Tenía que salir de allí como alma que lleva al diablo, sino quería confesar mi acto de vandalismo.

-Bella- me llamó Edward antes de subir por las escaleras- me preguntaba si podrías darnos nuestra ropa-su sonrisa no me gustaba para nada- necesito mi camiseta blanca- sacó de su bolsillo trasero un calcetín.

Pero no era un calcetín cualquiera, no, era una de las prendas teñidas de rosa.
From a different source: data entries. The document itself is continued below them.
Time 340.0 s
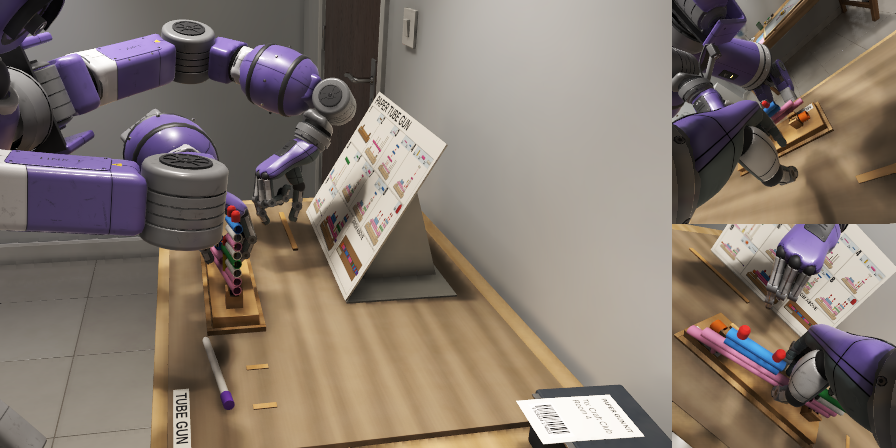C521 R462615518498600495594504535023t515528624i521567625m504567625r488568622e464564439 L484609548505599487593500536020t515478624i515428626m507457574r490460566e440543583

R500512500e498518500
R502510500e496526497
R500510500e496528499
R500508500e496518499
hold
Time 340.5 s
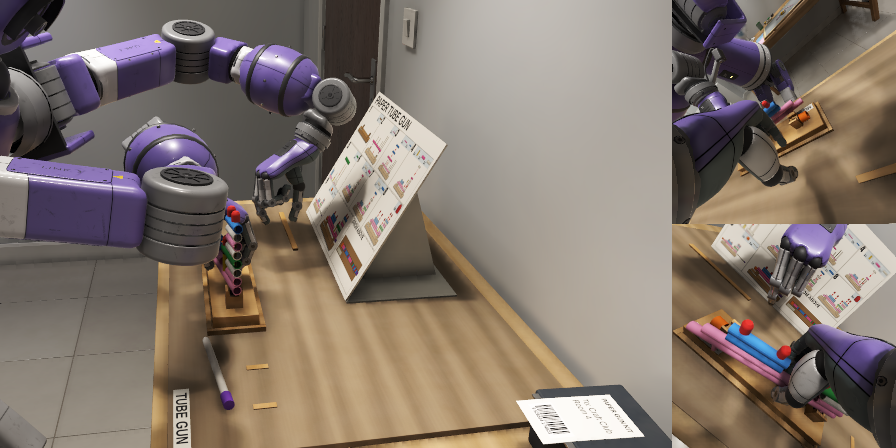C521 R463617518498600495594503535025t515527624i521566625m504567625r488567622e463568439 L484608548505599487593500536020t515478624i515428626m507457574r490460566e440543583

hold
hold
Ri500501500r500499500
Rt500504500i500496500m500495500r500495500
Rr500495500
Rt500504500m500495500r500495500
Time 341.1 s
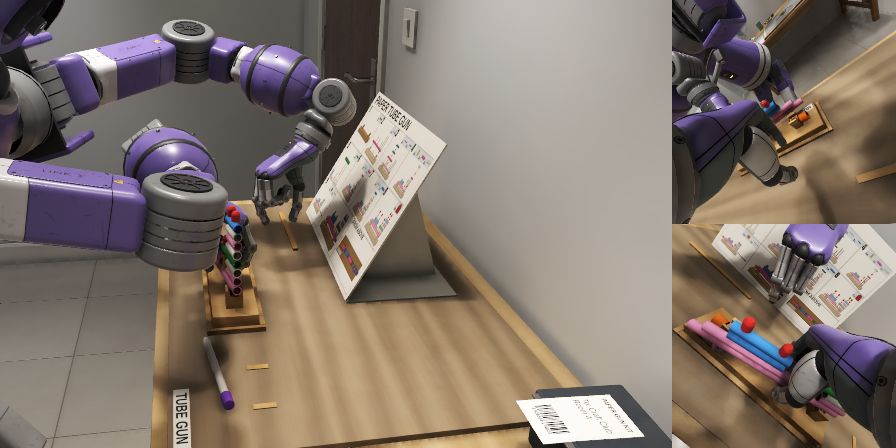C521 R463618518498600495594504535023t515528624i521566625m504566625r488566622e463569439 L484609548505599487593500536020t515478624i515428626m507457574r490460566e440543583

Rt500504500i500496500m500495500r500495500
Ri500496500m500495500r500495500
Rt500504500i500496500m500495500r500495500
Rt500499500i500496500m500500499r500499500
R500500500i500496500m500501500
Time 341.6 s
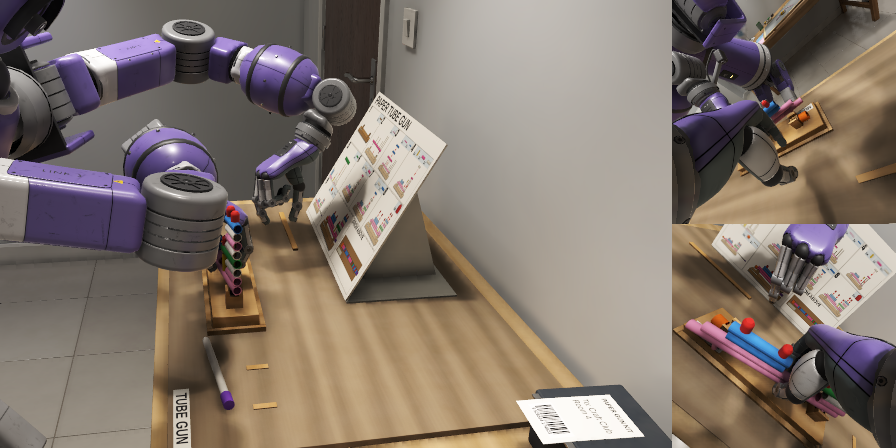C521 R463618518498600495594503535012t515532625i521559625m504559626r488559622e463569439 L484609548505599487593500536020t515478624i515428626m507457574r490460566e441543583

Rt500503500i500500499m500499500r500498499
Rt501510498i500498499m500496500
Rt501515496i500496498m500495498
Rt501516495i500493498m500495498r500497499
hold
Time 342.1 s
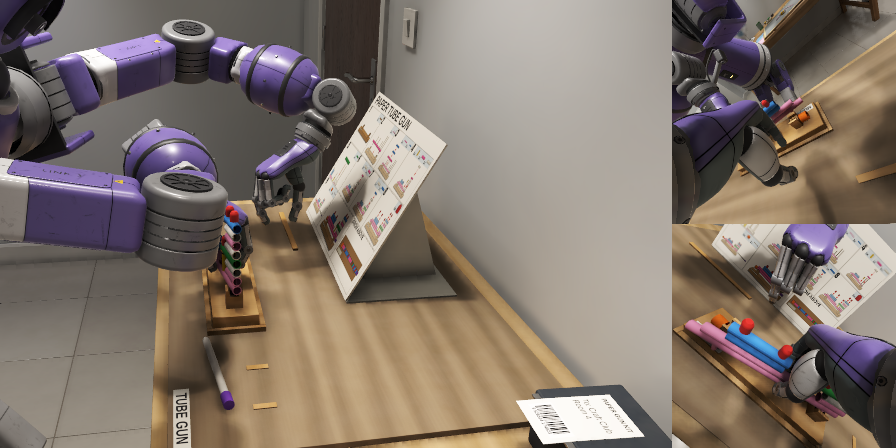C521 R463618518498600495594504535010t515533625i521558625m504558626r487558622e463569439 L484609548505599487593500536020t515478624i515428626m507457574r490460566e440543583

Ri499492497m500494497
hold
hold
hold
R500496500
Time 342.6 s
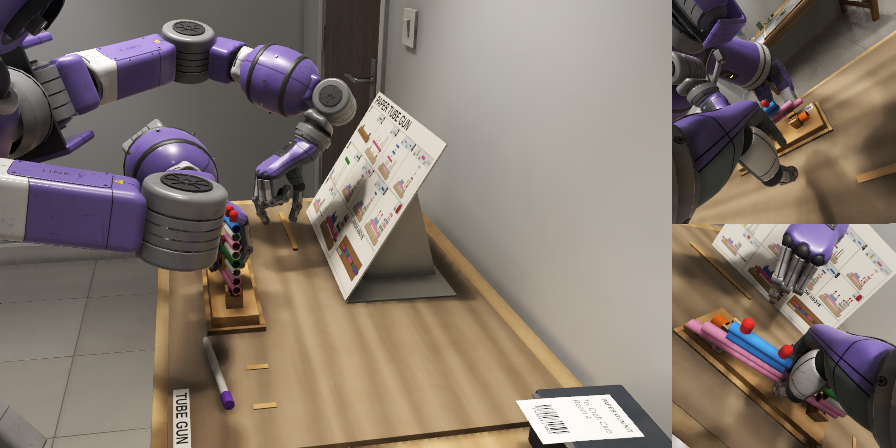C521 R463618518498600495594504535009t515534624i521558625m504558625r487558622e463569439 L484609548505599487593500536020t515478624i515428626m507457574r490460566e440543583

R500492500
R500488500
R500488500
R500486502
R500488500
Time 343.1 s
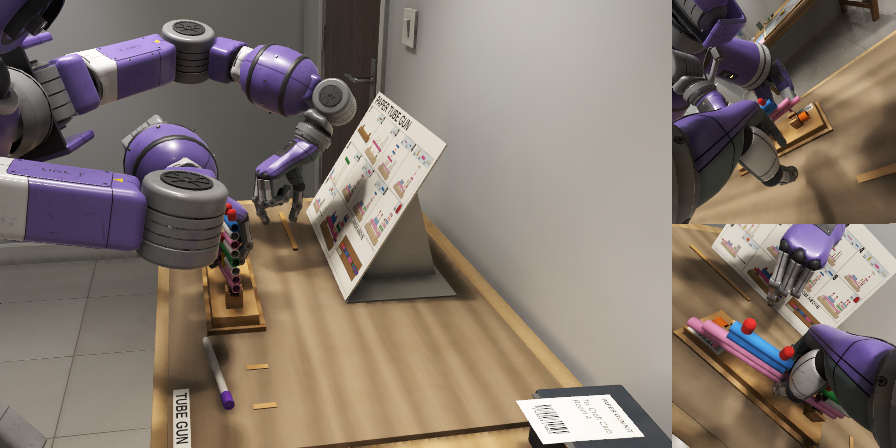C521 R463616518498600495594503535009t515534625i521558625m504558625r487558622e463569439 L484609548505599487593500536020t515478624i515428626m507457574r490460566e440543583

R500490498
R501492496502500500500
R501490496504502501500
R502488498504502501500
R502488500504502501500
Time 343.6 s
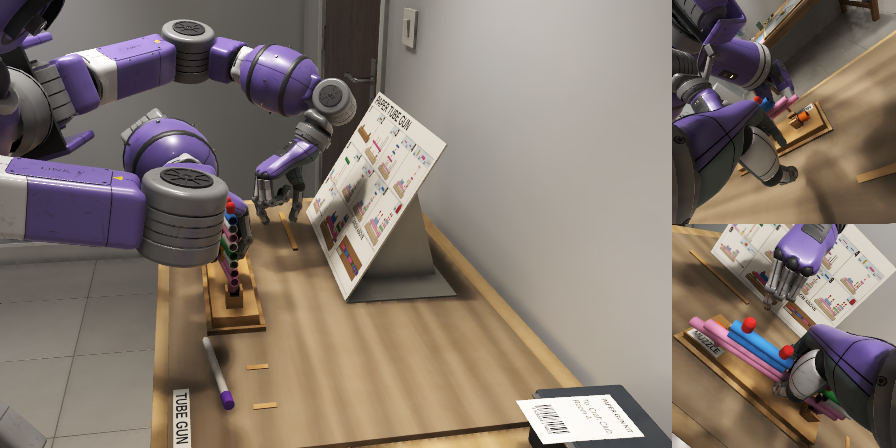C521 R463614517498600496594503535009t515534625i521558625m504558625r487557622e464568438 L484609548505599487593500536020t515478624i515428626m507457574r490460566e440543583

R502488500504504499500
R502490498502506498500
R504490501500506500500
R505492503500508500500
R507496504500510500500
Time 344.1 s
Tragué saliva y esperé a la tormenta.


(N/A): Lo siento por tardar en actualizar pero en mi defensa (realmente pobre) tengo que decir que estoy preparandome para volver al instituto y tengo que ir ha comprar libros y ayudar en casa.

Por otro lado doy las gracias a la gente que me ha mandado rr ( dos capítulos y tengo 43 mensajes) ni en mis mejores sueño hubiera esperado tal resivimiento...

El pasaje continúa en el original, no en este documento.